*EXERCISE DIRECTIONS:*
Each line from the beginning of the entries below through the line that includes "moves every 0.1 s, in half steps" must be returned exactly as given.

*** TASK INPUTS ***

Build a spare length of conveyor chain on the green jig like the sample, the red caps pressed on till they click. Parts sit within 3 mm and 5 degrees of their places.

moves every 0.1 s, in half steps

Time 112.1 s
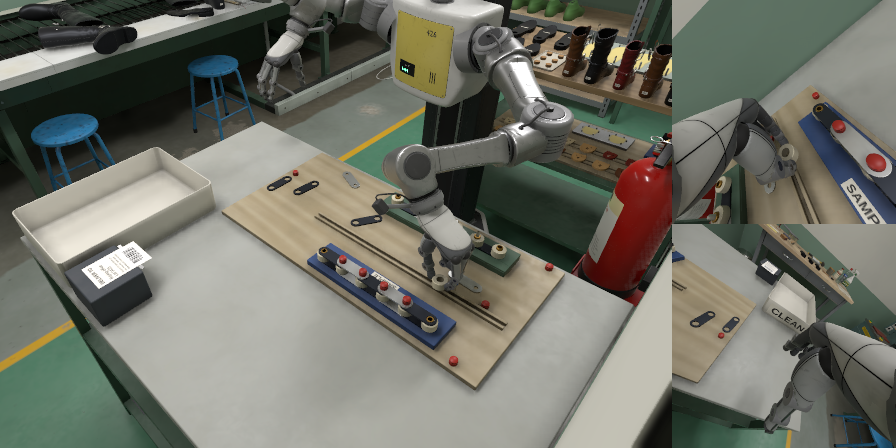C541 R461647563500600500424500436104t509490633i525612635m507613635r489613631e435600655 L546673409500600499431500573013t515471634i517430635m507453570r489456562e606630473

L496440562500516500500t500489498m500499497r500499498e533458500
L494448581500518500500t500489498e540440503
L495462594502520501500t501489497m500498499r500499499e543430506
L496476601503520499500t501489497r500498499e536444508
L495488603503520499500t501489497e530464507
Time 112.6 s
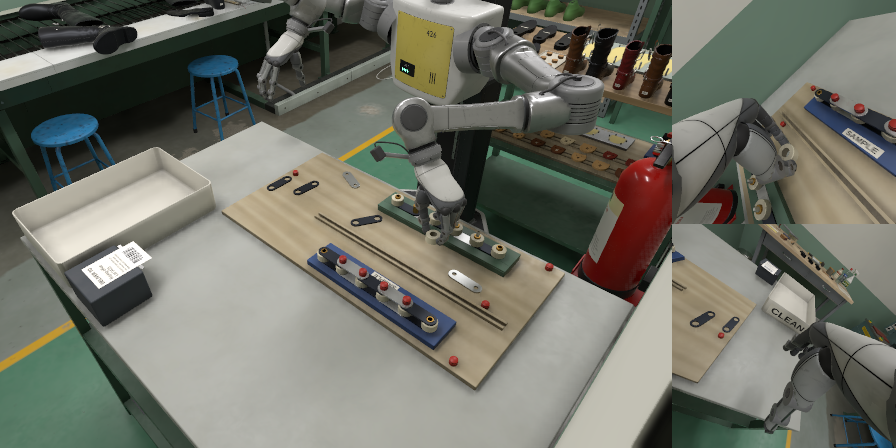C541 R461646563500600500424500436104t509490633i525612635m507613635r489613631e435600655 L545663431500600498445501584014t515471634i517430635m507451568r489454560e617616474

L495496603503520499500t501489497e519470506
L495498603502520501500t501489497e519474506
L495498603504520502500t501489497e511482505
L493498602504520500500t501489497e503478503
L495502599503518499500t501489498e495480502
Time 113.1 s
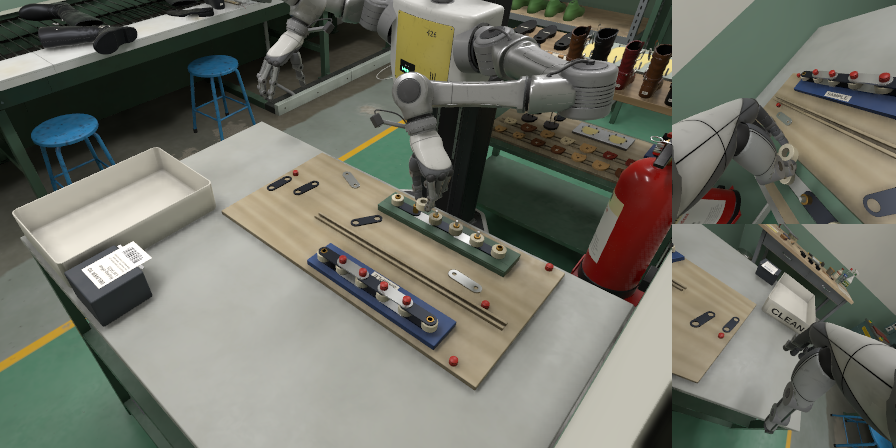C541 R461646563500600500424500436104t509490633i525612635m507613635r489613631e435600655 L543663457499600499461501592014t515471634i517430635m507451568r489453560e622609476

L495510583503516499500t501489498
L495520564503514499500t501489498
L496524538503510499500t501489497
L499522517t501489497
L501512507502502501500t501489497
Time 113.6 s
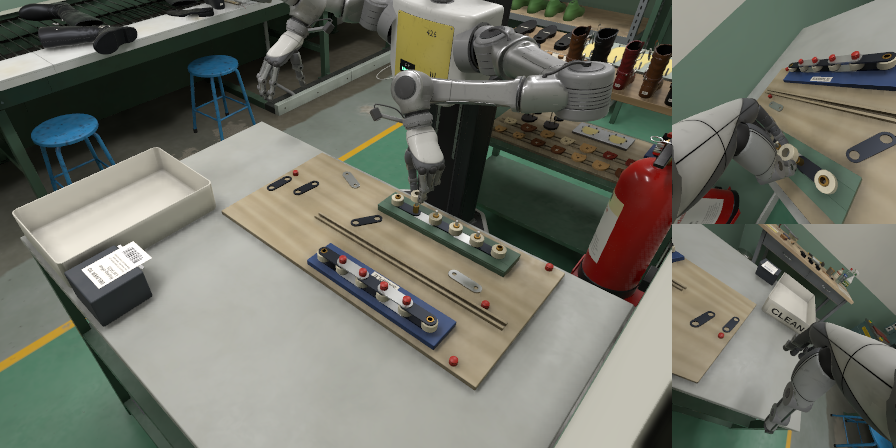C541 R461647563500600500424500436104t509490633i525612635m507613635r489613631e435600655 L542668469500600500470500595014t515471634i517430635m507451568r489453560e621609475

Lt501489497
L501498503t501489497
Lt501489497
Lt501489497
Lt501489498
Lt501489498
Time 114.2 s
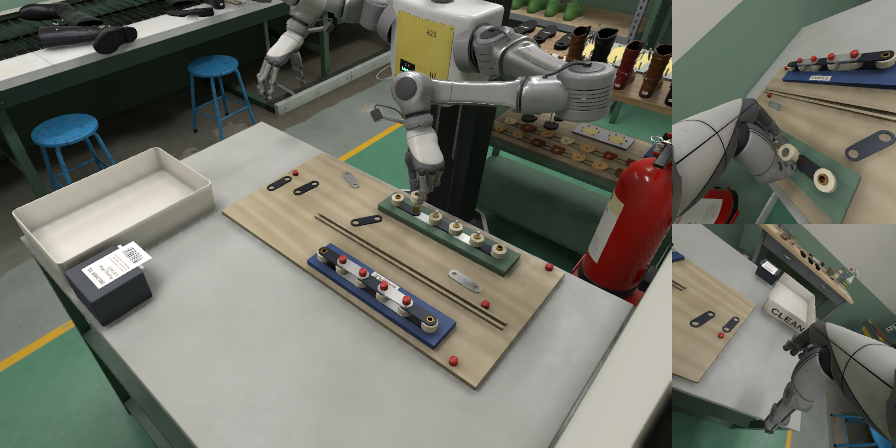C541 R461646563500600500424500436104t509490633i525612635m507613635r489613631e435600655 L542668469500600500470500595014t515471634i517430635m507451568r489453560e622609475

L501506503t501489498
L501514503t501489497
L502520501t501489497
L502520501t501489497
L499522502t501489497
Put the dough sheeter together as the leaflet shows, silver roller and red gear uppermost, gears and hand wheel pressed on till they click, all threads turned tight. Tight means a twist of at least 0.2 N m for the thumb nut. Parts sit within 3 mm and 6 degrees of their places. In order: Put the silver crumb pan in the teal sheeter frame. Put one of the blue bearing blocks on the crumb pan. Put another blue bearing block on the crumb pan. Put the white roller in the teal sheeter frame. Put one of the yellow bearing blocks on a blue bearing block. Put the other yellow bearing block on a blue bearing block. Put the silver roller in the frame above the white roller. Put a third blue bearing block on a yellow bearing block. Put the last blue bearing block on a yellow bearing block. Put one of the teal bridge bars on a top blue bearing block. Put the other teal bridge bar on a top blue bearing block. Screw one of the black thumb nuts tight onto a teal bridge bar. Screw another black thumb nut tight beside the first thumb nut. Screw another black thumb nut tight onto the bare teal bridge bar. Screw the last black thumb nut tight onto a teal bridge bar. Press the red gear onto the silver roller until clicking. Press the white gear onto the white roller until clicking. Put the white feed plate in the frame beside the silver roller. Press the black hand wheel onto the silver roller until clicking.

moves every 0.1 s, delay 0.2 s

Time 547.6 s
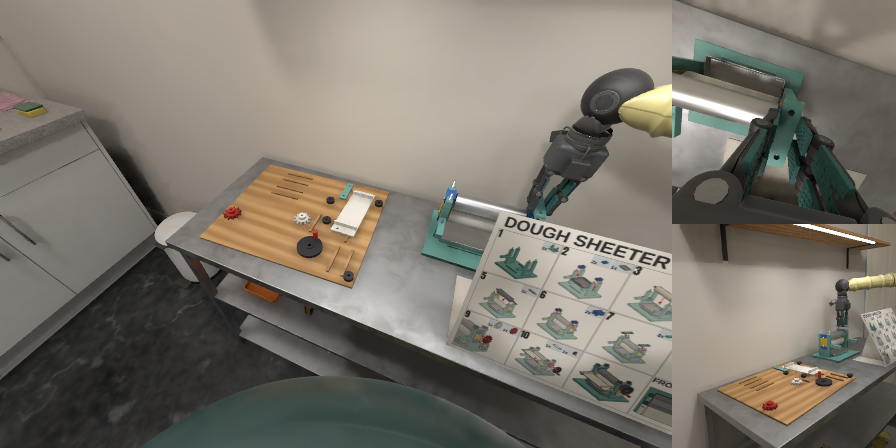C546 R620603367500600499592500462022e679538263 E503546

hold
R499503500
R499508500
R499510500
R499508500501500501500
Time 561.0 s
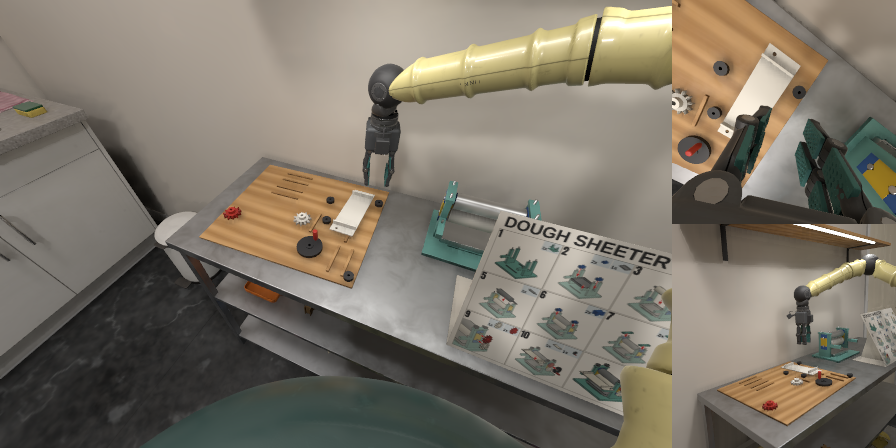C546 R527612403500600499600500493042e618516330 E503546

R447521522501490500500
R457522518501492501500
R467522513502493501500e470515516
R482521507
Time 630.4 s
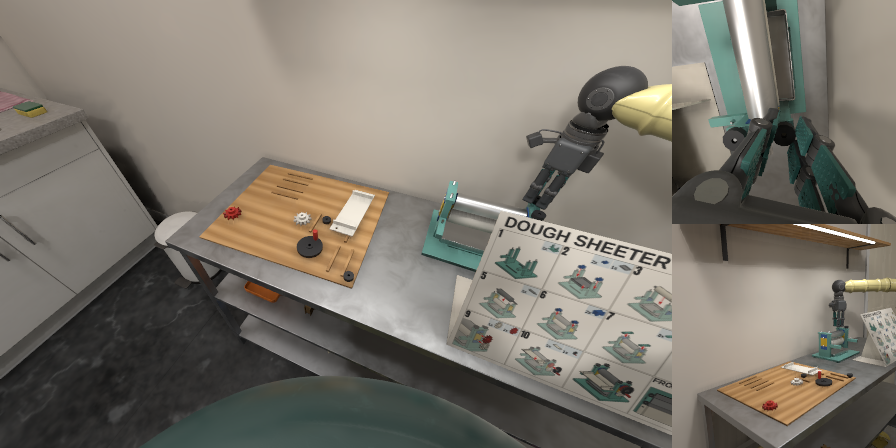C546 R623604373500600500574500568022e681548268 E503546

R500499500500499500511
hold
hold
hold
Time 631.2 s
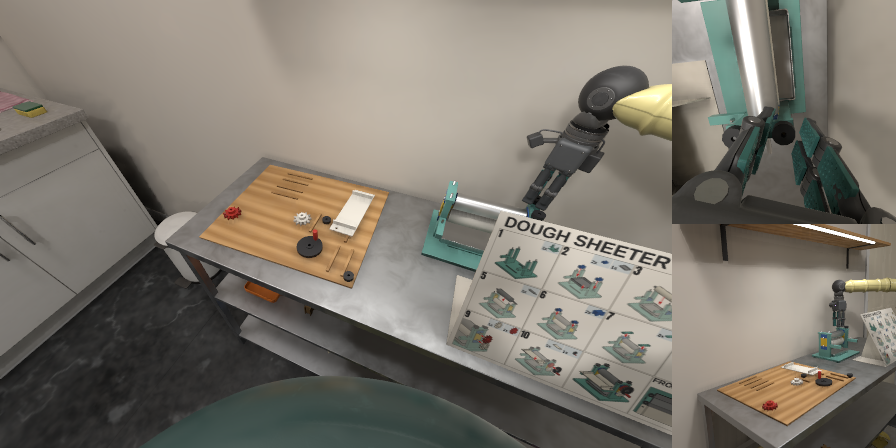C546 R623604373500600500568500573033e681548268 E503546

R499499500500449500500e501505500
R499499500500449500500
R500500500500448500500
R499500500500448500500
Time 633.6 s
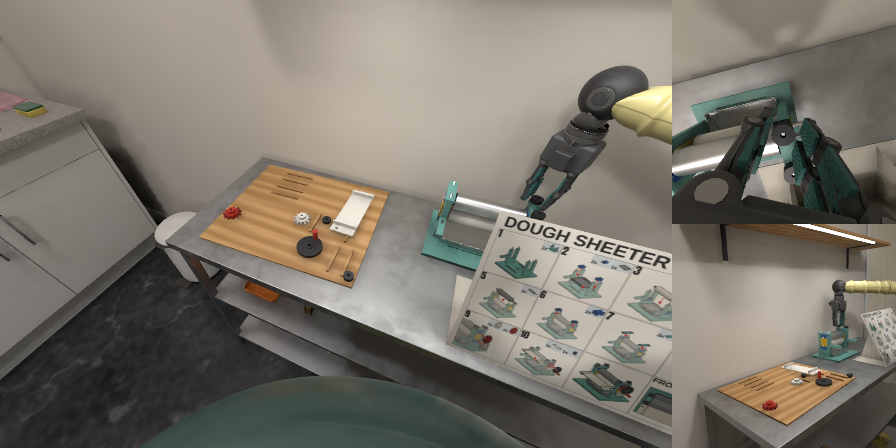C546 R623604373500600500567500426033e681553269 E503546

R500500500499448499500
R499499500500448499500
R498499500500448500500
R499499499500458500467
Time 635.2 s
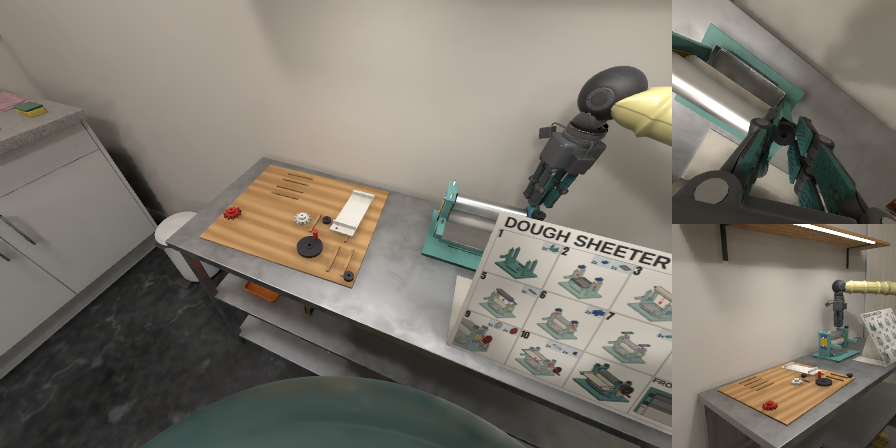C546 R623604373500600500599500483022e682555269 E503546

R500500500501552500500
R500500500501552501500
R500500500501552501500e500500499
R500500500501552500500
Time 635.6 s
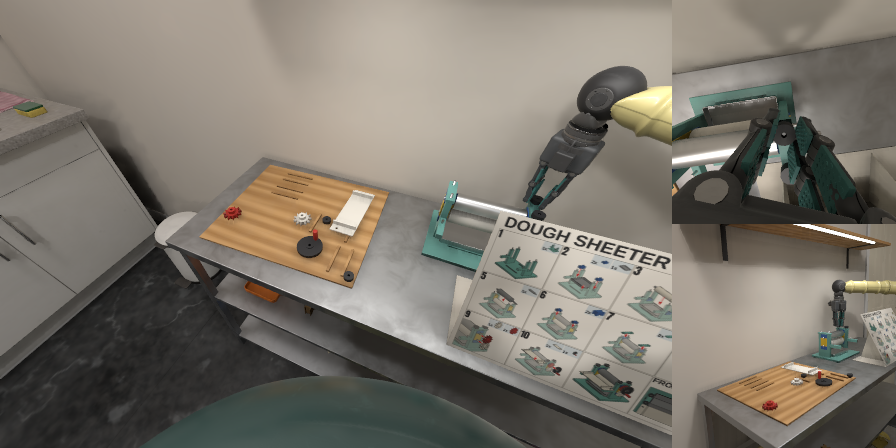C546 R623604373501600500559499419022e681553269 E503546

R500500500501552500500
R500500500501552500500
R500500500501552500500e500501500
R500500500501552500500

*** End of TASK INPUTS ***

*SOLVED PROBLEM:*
Build a spare length of conveyor chain on the green jig like the sample, the red caps pressed on till they click. Parts sit within 3 mm and 5 degrees of their places.

moves every 0.1 s, in half steps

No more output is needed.